Микроскоп был походный, но хорошего качества, однако при этом проникающем повсюду свете глаза у Софи все равно болели. В общем, морфологию клетки изучать в нем можно. Хотя что это даст?..
Софи взяла в руки предметное стеклышко и посмотрела на красное пятно. Образцы вчерашнего вскрытия не показали почти никаких аномалий. Вот и рассуждай о токсическом инсульте, да строй гипотезы о том, что кровь из поврежденных кровеносных сосудов попала в ткань… Остается лишь мечтать об электронном микроскопе, с помощью которого удалось бы распознать носителя инфекции, будь то вирус или микоплазма, и увидеть наконец повреждения мембран.

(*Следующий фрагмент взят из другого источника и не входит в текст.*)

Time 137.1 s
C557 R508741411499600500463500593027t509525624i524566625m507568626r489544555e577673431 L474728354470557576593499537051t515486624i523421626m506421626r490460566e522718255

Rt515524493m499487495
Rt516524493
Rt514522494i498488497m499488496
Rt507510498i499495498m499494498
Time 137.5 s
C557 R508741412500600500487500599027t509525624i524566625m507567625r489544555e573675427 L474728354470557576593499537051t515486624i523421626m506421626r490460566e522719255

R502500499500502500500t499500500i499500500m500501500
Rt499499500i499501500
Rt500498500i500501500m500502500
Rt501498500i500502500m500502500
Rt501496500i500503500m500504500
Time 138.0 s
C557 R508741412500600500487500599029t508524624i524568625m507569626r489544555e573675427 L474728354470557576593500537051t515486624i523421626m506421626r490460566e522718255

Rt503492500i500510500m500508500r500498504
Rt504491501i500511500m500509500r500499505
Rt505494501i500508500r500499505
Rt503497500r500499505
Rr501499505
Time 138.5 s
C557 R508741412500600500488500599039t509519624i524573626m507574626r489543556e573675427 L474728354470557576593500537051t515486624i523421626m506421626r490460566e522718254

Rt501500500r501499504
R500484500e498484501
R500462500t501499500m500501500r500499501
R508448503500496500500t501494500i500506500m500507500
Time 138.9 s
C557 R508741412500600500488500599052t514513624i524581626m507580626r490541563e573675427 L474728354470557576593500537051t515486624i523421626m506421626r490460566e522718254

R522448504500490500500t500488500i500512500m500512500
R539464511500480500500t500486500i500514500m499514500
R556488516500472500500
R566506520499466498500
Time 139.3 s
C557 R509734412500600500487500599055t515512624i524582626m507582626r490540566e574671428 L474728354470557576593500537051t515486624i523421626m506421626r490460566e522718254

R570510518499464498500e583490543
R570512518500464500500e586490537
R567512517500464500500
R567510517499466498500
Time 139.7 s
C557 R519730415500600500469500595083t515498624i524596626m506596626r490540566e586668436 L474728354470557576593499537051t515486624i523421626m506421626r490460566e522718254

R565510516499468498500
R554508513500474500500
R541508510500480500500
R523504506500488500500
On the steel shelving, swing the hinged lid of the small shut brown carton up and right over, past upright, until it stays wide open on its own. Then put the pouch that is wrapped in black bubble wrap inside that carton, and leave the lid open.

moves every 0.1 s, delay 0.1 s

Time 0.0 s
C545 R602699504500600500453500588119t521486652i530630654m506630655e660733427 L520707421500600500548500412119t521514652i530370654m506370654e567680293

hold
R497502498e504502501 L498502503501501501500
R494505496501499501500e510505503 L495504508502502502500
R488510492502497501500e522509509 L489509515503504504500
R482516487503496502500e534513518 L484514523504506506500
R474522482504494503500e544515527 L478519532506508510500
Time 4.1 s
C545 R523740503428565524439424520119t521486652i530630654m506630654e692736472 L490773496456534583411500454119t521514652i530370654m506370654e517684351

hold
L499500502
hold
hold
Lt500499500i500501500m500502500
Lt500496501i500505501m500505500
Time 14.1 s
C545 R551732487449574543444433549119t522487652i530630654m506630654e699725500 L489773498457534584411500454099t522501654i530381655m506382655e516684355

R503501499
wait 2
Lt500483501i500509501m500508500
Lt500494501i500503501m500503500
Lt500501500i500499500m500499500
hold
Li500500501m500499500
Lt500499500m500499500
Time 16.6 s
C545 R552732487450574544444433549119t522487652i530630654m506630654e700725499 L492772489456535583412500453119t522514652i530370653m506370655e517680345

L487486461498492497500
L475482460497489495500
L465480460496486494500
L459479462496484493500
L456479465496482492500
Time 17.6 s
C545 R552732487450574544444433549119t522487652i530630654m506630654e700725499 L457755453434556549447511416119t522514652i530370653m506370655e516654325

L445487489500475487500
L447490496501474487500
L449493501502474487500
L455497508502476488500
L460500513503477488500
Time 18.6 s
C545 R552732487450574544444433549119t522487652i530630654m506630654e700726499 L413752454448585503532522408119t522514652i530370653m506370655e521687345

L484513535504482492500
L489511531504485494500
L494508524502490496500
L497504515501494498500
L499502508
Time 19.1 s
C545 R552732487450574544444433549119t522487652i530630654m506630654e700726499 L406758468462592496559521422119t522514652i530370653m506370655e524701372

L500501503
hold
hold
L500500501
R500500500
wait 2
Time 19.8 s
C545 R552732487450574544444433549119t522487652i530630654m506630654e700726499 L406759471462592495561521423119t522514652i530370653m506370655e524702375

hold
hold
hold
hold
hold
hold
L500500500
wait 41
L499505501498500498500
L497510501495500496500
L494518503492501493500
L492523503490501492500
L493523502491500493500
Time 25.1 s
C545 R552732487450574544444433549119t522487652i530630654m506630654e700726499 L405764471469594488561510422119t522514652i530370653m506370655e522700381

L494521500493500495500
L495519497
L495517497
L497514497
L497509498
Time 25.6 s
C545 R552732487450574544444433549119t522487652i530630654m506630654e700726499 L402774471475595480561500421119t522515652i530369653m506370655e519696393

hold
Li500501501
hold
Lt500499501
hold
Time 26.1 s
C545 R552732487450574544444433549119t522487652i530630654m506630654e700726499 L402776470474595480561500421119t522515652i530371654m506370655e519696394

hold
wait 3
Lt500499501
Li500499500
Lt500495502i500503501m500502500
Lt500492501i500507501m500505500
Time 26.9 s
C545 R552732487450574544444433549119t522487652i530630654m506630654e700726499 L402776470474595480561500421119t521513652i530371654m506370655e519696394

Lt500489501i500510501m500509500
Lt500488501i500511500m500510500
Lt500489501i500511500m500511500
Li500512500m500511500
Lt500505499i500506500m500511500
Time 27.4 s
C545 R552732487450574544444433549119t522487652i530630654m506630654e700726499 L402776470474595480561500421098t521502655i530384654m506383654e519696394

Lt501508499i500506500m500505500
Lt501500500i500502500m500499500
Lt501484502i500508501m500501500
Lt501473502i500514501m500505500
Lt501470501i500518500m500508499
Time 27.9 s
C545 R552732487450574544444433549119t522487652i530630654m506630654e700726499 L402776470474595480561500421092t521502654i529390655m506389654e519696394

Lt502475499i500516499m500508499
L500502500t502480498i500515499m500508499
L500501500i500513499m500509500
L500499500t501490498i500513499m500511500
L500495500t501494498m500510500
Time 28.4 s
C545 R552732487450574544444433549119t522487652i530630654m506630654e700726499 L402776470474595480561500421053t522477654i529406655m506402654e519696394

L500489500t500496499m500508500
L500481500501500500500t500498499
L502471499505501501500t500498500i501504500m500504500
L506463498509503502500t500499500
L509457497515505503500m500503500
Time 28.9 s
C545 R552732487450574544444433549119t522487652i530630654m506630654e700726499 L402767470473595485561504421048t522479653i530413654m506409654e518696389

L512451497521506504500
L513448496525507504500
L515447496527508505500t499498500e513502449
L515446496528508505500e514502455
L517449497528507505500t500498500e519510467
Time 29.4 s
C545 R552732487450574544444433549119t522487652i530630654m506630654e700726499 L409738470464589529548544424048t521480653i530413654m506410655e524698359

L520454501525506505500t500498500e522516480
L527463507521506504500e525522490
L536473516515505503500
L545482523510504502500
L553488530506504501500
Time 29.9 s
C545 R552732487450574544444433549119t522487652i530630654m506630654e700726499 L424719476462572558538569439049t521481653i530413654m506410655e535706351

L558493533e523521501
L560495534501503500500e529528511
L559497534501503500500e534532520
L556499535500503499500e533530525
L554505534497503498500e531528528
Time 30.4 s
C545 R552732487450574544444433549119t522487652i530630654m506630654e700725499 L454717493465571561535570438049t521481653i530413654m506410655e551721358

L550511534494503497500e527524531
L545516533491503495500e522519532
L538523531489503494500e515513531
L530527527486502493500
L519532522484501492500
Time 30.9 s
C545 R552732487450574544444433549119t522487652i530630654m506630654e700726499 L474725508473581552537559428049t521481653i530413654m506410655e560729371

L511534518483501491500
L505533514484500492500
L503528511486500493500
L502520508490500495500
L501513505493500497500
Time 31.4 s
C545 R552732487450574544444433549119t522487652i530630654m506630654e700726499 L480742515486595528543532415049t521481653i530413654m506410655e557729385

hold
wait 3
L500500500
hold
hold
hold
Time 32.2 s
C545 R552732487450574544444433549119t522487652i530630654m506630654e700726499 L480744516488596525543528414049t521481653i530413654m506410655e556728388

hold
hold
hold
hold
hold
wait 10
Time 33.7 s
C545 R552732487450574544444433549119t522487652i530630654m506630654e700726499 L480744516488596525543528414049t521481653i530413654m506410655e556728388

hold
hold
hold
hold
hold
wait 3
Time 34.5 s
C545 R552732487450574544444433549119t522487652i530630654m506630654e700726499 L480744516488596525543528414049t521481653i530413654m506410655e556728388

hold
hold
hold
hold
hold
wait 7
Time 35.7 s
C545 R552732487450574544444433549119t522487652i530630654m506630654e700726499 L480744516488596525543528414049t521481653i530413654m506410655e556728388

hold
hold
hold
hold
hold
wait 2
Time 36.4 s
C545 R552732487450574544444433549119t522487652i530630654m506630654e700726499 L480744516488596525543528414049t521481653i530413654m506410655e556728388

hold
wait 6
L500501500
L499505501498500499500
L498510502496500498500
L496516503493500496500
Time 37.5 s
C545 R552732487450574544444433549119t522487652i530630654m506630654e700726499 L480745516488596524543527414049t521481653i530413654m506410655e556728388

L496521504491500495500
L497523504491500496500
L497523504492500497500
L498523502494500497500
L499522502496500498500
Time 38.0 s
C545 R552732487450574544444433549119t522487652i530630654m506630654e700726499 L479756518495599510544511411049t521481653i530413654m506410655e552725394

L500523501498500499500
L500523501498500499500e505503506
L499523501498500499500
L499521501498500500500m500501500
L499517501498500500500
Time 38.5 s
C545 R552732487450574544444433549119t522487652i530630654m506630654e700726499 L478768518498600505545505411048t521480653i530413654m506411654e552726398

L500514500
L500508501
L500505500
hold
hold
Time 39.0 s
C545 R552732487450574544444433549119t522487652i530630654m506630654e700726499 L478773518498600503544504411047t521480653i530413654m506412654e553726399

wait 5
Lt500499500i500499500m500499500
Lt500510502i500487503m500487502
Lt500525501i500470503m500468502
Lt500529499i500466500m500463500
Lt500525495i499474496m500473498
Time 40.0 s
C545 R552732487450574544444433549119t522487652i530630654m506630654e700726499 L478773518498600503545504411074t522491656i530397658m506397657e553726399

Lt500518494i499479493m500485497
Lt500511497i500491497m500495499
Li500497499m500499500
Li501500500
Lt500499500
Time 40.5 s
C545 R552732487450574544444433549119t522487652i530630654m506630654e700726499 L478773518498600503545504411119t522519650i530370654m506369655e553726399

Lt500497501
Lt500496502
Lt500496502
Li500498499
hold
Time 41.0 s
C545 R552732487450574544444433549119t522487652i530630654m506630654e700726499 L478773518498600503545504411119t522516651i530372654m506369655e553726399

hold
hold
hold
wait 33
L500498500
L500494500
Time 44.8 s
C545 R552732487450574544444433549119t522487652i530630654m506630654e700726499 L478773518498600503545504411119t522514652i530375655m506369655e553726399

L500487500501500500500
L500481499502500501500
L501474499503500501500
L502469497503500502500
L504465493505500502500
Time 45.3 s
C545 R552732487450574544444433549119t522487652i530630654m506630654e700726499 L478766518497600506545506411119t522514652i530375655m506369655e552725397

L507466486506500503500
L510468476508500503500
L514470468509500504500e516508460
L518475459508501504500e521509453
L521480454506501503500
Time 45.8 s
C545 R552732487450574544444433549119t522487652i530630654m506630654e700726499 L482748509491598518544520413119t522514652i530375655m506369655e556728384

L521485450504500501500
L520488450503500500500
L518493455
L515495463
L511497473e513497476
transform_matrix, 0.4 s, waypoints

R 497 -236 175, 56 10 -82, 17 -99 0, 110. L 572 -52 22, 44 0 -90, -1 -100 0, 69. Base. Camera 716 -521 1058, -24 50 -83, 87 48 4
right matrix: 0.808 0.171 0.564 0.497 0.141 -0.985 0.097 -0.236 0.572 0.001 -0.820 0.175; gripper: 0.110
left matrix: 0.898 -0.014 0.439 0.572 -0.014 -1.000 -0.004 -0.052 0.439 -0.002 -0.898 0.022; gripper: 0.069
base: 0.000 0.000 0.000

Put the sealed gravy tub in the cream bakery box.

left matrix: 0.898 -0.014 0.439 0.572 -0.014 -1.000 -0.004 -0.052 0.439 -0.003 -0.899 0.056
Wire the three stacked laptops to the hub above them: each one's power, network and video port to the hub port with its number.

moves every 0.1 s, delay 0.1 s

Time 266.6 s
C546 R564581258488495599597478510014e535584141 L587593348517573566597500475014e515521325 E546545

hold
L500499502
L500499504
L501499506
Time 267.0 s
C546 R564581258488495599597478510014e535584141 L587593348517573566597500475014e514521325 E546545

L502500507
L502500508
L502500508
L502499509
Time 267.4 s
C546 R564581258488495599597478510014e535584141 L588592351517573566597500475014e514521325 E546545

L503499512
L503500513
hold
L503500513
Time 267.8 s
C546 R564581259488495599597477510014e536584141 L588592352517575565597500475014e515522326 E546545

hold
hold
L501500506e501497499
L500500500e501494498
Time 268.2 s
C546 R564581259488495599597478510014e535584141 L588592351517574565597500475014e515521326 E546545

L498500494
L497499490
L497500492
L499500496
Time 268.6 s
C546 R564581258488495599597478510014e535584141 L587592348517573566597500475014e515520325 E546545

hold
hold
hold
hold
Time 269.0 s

Абсурд! Отправиться в космос – с ее элитарной подготовкой и уникальным опытом – только для того, чтобы попасть в средневековье!
Софи соскользнула с табуретки, которая представляла собой сталагмит с выровненной и разглаженной верхушкой, и распрямила затекшие плечи. Покрутила головой, прислушиваясь к треску в шее.
Псалом допели. Мужской голос начал произносить надгробную речь. Это была уже восьмая смерть. То, что большинство больных поправлялись, как, например, Стивен, служило слабым утешением. Похоже, день близился к концу; Софи прищурилась и посмотрела вверх, но разглядеть отсюда вымпел не смогла. Наверное, все-таки темно-синий. Скоро прозвучит предупреждающий барабанный бой – и тьма вернется, оставив их работать при инфернальном свете пары свечей.